Adam Glickman, former CD/publisher of Tokion magazine and former BBH Labs partner, recently launched theidealists.com, an online creative marketplace that hopes to bring together clients, creatives and great ideas. Inspired by the efficient online business models of companies like eBay or Match.com, the members-only site invites creatives to post their ideas and what they think they're worth. Clients too are invited to list their briefs and budgets. The Idealists will then serve as an agent to help negotiate potential partnerships. Currently hosting briefs from the Diesel, The Guggenheim, Incase and Kanye West's nonprofit organization, the site hopes to provide bigger opportunities for creatives to realize their unsold ideas, while helping to address clients' increasingly targeted messaging needs.Worried about tossing your babies into cyberspace? Glickman further explains how The Idealists works.

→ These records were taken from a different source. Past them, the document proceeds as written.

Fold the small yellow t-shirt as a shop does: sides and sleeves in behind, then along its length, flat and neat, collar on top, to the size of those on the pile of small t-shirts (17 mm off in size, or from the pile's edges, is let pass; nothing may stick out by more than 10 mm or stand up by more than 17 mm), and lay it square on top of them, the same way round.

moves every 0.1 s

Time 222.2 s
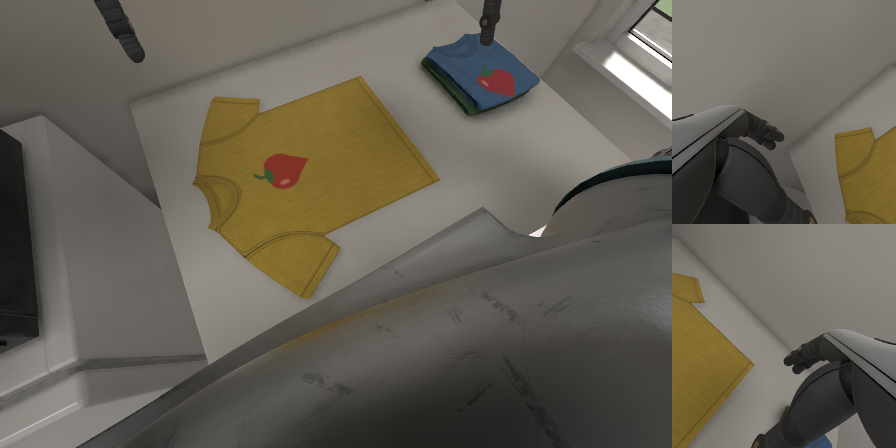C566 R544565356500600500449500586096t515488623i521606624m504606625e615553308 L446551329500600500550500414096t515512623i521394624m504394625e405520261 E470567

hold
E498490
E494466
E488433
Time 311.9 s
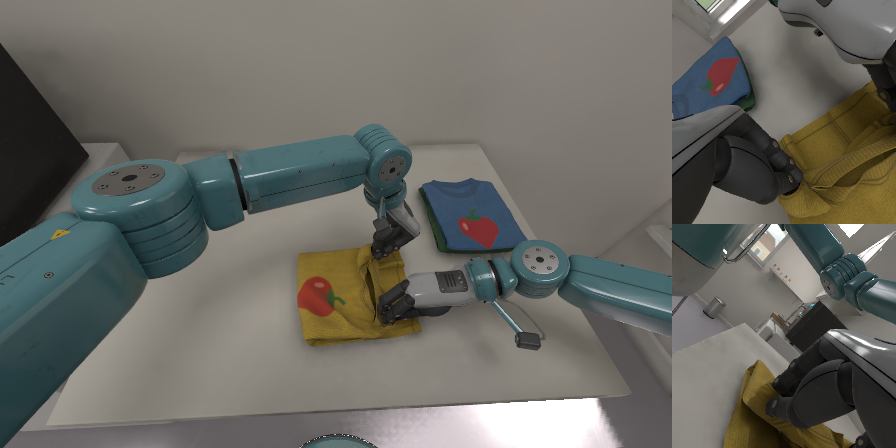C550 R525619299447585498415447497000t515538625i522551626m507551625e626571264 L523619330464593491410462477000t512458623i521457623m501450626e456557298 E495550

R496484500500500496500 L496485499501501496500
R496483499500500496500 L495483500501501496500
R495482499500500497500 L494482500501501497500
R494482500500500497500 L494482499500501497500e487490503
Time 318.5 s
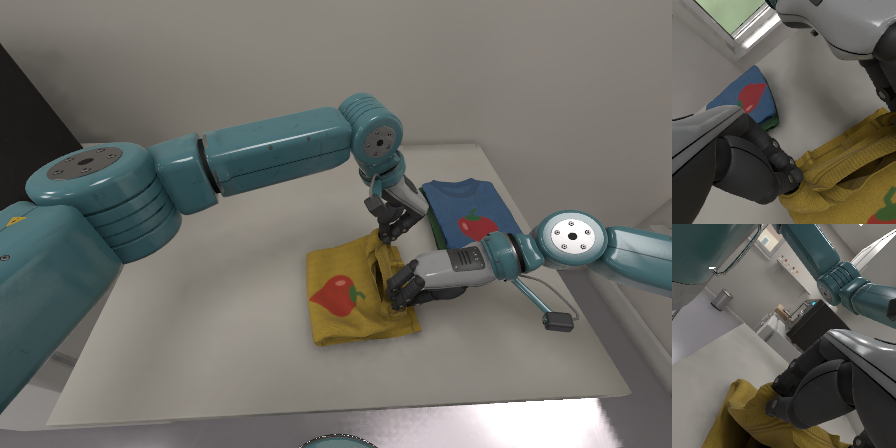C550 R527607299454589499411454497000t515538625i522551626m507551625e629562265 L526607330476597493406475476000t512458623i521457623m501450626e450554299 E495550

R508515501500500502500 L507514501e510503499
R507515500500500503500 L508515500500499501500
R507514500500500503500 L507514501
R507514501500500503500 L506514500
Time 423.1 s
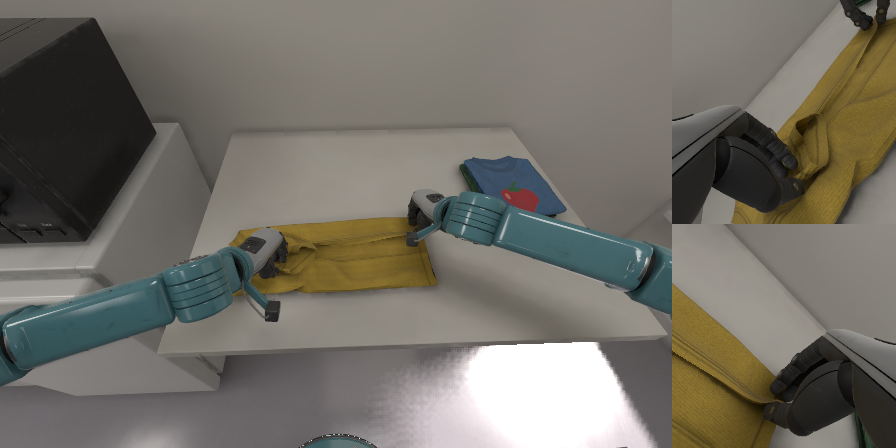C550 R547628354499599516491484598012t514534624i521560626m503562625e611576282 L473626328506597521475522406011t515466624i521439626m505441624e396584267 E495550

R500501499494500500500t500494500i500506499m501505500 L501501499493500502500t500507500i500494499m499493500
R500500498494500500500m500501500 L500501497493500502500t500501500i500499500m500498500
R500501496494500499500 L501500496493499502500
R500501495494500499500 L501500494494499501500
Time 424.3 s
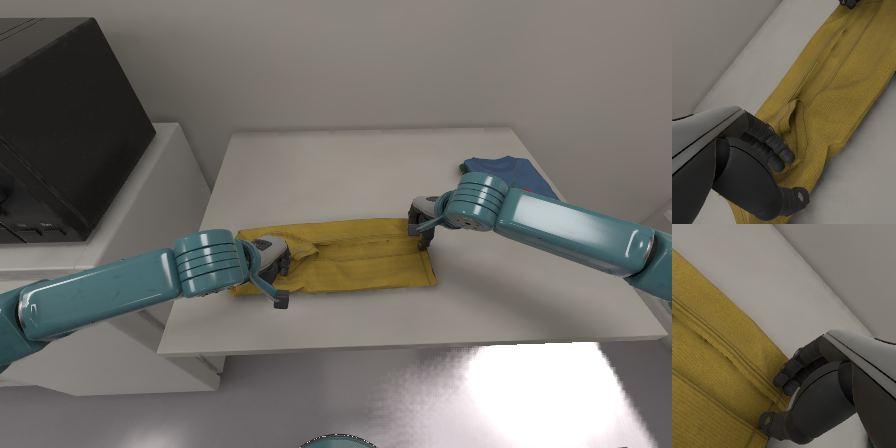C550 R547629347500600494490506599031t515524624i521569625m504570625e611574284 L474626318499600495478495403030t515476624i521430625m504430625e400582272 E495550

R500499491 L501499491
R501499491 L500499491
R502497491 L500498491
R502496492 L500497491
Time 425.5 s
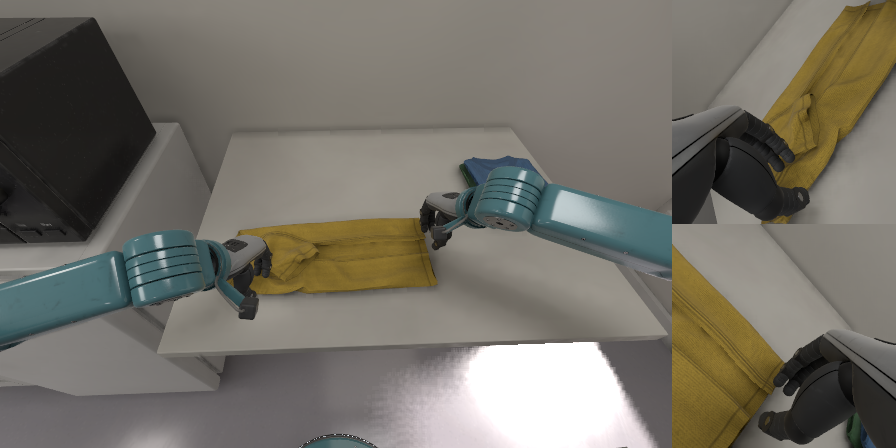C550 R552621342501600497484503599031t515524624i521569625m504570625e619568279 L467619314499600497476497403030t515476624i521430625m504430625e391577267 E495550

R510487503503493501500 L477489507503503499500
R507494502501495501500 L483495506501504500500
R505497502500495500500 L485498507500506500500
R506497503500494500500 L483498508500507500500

So, what inspired this new venture?
Tokion was a place where first you have a good idea, then you figured out a way to get it realized. Yet you were always wishing you had more money to fund bigger ideas. I had been lucky enough to work with really smart, forward thinking ad clients who effectively acted as patrons for our new ideas. The system worked quite well and both parties seemed to get proper value from the relationship.
In 2005, I saw the writing on the wall for print and decided it was time to step out in search of realizing even bigger ideas and ambitions, which is what, in a roundabout way, brought me into the advertising world. Once inside, I found that money was no longer an issue. If anything, there is too much money. Yet realizing big ideas is clearly harder, not easier.
So in publishing, the idea comes first and the budget follows. In advertising the budget is first and the ideas follow. Neither is necessarily right or wrong, but the hope with The idealists is to find that sweet spot between the two in order to service both creative ideas and creative needs better.What's your selection/screening process for the invitees to The Idealists?
Members need to work in communications. They should also have a portfolio that reflects a certain level of quality and professional experience within their specific field. We want members to feel comfortable that they are sharing the space with people that can execute a quality deliverable.
We currently have about 400 members, a handful of whom are potential clients that are currently approving budgets and waiting for the right time to give it a try. It's really about maintaining a proper signal to noise ratio so if the noise grows to great or if demand grows to great, we will break categories off into their own vertical sites. So music might become its own site, fashion its own, design, etc. And the sites will overlap when fitting. I don't envision ever having more than a few thousand active users at any given time. I should also mention we will soon allow groups on the site and also offer white labeling services to companies that want to share within their own networks only.How does this new venture differ from the crowdsourcing biz models we've seen out of Victors & Spoils, and others?
It's better to view us an an agent more than an agency. While we do offer creative and production services, our core offering here is that of matchmaker.The site raises some issues about intellectual property. Are there any safeguards against the ideas on the site getting stolen by someone else?
I'm glad you asked because the site actually provides more IP protection than the current process of selling ideas, which generally involves presenting in-person during closed meetings. Users have the option to give only a preview of their idea, and clients can also maintain full confidentiality. The core of an idea can remain locked behind a non-disclosure agreement built into the site. Viewers must agree to this NDA before being allowed to see the more confidential aspects of the idea. There are also records of who has seen each idea. These records are made visible to the owner.
So you have a much stronger paper trail here than you do pitching face-to-face. It's important to remember it's very hard to place value on a unrealized idea. That said, if a user feels his IP has been stolen or shared, we will attempt to mediate. If that isn't possible the offender will be kicked off the site in a public manner.
One last thing. And this is an observation, not a judgment, but in the short time Ive been discussing the site with people, freelancers, who are paid per idea (and therefore arguably have more to lose from IP theft) seem much more open to using the site than salaried creatives.So what about compensation? Do you provide any sort of compensation guidelines/oversight as part of the site's service?
We proof everything that is submitted before approving the post. So we can offer advice on the best ways to structure pricing and set a fair rate. For jobs that we act as agent on, which are titled Powered by Idealists, billing will go through us. For jobs in which we aren't directly involved, well, just like Match.com we can set up the date, but it's really up to the parties to be polite once they get to dinner. This isn't really any different than how business is currently conducted among clients and vendors.What's been the response so far? Has anyone "hooked up" yet?
It's picking up steam by the day. We are carefully curating posts in the beginning, but that said, they have been going up about two per week on average and I assume that will become one, maybe two a day eventually. Yes, there have been a few "hook-ups" and the first two ideas will hopefully be going into production this month.